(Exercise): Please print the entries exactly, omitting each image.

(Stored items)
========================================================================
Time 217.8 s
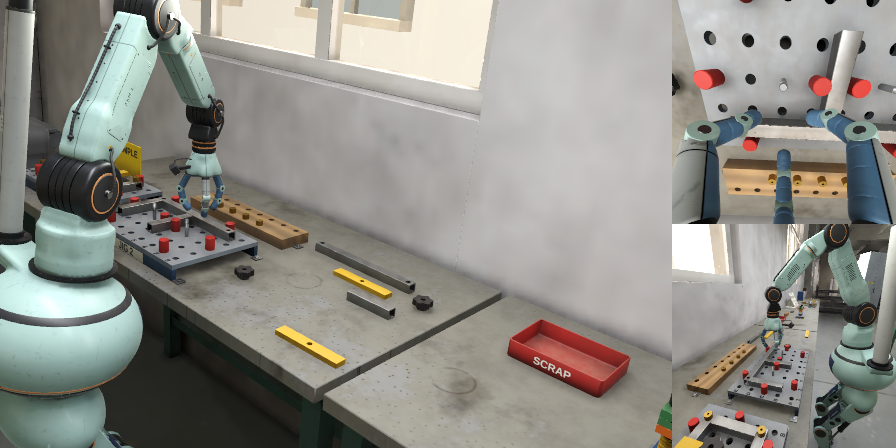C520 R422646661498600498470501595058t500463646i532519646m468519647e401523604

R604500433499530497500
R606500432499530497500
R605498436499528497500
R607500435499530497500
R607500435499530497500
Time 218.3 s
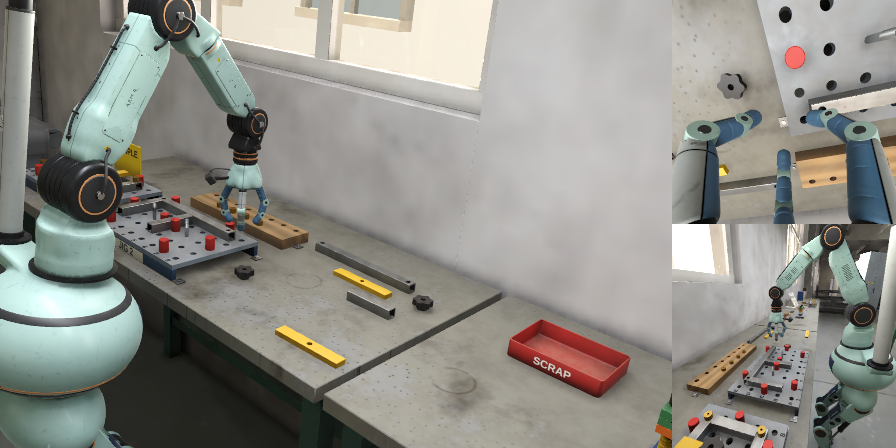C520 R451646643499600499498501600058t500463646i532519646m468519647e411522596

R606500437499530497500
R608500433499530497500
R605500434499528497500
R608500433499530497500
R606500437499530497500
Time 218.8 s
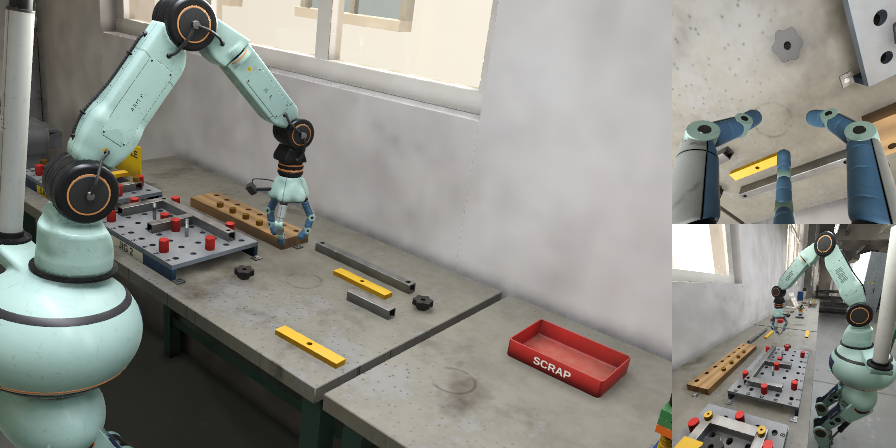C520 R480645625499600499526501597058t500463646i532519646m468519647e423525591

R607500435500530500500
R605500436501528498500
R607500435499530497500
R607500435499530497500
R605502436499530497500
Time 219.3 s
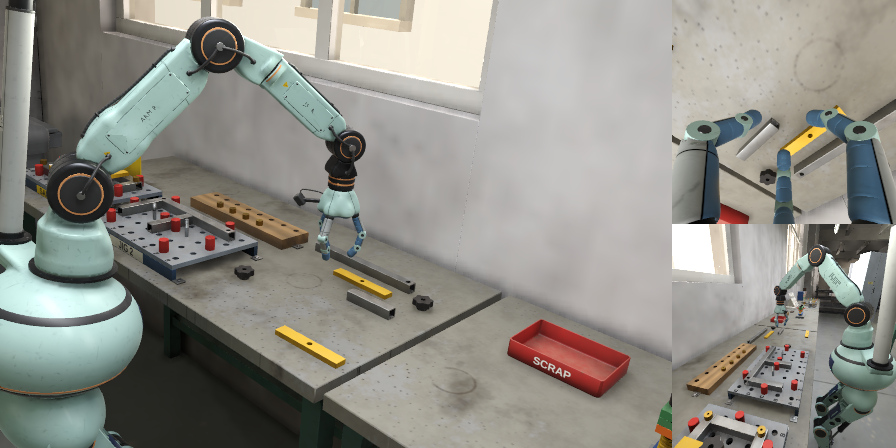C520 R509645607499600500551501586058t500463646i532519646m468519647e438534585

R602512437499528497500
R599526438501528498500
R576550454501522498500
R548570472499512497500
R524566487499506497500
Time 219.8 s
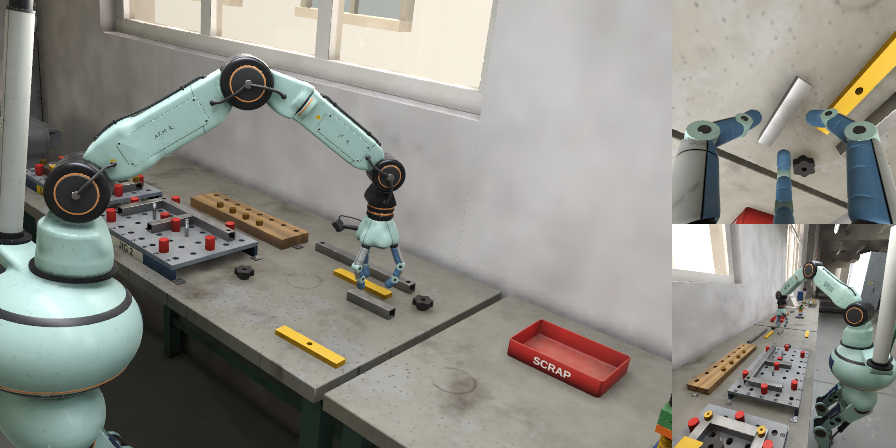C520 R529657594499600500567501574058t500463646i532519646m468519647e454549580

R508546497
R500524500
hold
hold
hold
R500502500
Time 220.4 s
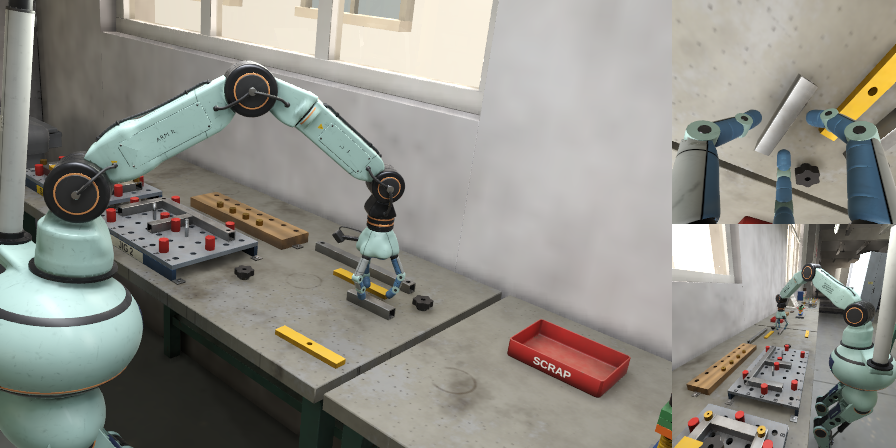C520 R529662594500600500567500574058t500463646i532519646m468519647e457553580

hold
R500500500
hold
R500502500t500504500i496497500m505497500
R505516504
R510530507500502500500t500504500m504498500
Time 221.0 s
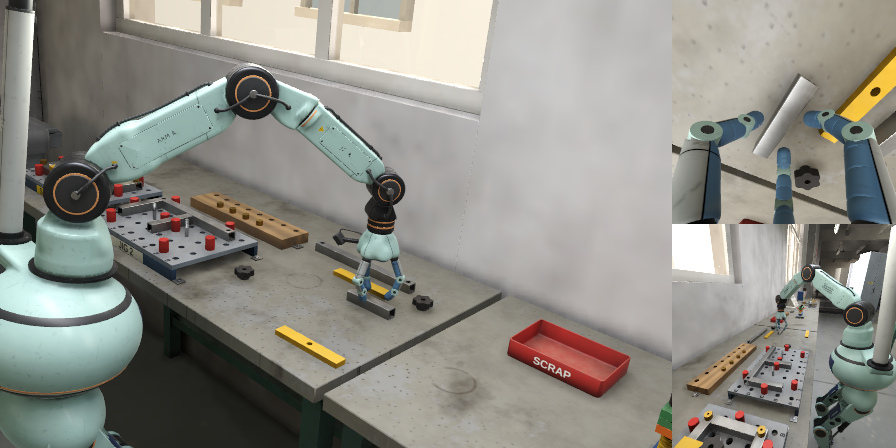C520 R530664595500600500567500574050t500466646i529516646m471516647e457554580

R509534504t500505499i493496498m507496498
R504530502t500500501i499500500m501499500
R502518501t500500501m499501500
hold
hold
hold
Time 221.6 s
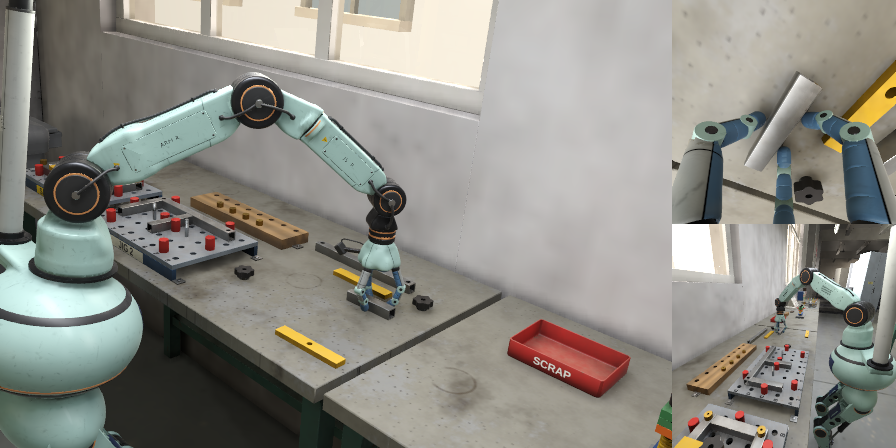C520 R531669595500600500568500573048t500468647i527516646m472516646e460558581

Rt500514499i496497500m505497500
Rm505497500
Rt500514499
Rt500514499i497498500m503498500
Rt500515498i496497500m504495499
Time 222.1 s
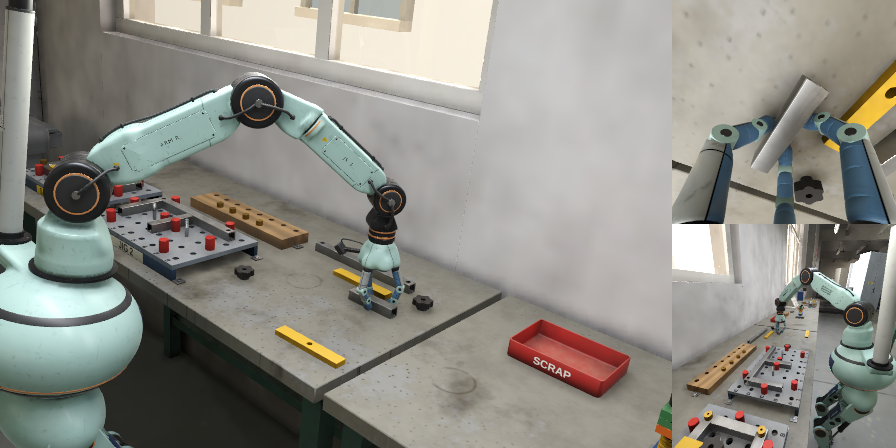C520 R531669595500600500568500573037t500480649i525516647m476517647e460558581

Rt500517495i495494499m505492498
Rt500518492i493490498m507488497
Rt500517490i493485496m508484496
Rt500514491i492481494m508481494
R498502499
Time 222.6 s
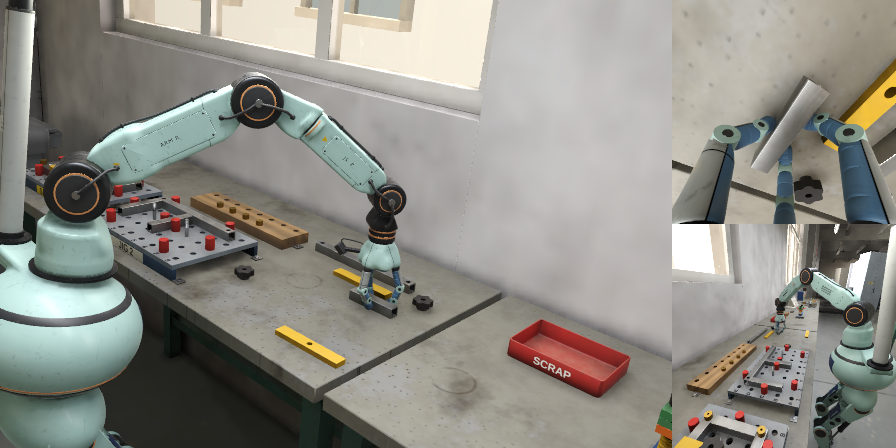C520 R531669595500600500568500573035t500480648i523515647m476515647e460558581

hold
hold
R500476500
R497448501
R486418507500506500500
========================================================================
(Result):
Time 217.8 s
C520 R422646661498600498470501595058t500463646i532519646m468519647e401523604

R604500433499530497500
R606500432499530497500
R605498436499528497500
R607500435499530497500
R607500435499530497500
Time 218.3 s
C520 R451646643499600499498501600058t500463646i532519646m468519647e411522596

R606500437499530497500
R608500433499530497500
R605500434499528497500
R608500433499530497500
R606500437499530497500
Time 218.8 s
C520 R480645625499600499526501597058t500463646i532519646m468519647e423525591

R607500435500530500500
R605500436501528498500
R607500435499530497500
R607500435499530497500
R605502436499530497500
Time 219.3 s
C520 R509645607499600500551501586058t500463646i532519646m468519647e438534585

R602512437499528497500
R599526438501528498500
R576550454501522498500
R548570472499512497500
R524566487499506497500
Time 219.8 s
C520 R529657594499600500567501574058t500463646i532519646m468519647e454549580

R508546497
R500524500
hold
hold
hold
R500502500
Time 220.4 s
C520 R529662594500600500567500574058t500463646i532519646m468519647e457553580

hold
R500500500
hold
R500502500t500504500i496497500m505497500
R505516504
R510530507500502500500t500504500m504498500
Time 221.0 s
C520 R530664595500600500567500574050t500466646i529516646m471516647e457554580

R509534504t500505499i493496498m507496498
R504530502t500500501i499500500m501499500
R502518501t500500501m499501500
hold
hold
hold
Time 221.6 s
C520 R531669595500600500568500573048t500468647i527516646m472516646e460558581

Rt500514499i496497500m505497500
Rm505497500
Rt500514499
Rt500514499i497498500m503498500
Rt500515498i496497500m504495499
Time 222.1 s
C520 R531669595500600500568500573037t500480649i525516647m476517647e460558581

Rt500517495i495494499m505492498
Rt500518492i493490498m507488497
Rt500517490i493485496m508484496
Rt500514491i492481494m508481494
R498502499
Time 222.6 s
C520 R531669595500600500568500573035t500480648i523515647m476515647e460558581

hold
hold
R500476500
R497448501
R486418507500506500500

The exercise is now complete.